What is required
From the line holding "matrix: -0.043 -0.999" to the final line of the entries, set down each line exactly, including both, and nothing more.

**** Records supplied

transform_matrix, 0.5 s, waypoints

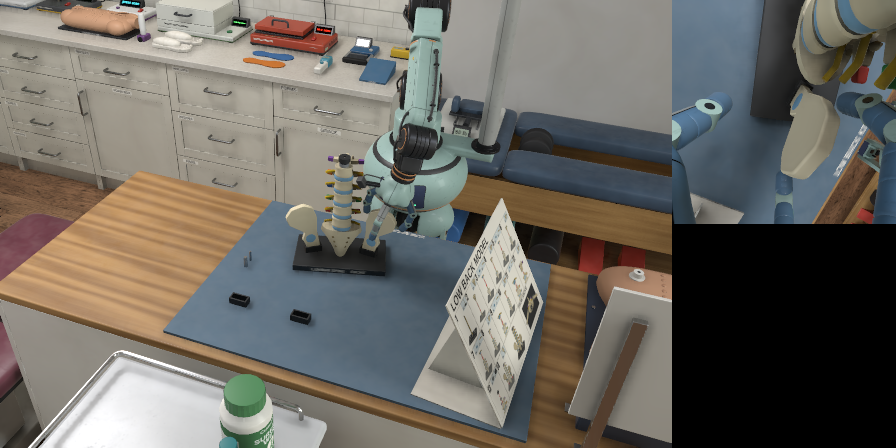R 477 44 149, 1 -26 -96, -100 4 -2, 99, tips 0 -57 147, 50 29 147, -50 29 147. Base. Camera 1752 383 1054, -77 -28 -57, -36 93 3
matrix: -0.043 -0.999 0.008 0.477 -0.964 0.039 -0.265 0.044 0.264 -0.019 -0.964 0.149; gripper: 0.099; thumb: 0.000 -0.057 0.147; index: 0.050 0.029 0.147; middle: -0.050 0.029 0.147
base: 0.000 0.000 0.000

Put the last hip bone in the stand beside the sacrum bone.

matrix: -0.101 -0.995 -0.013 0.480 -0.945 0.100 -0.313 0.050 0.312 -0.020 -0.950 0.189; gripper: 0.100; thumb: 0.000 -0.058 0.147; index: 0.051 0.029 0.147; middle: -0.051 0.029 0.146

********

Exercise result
matrix: -0.043 -0.999 0.008 0.477 -0.964 0.039 -0.265 0.044 0.264 -0.019 -0.964 0.149; gripper: 0.099; thumb: 0.000 -0.057 0.147; index: 0.050 0.029 0.147; middle: -0.050 0.029 0.147
base: 0.000 0.000 0.000

Put the last hip bone in the stand beside the sacrum bone.

matrix: -0.101 -0.995 -0.013 0.480 -0.945 0.100 -0.313 0.050 0.312 -0.020 -0.950 0.189; gripper: 0.100; thumb: 0.000 -0.058 0.147; index: 0.051 0.029 0.147; middle: -0.051 0.029 0.146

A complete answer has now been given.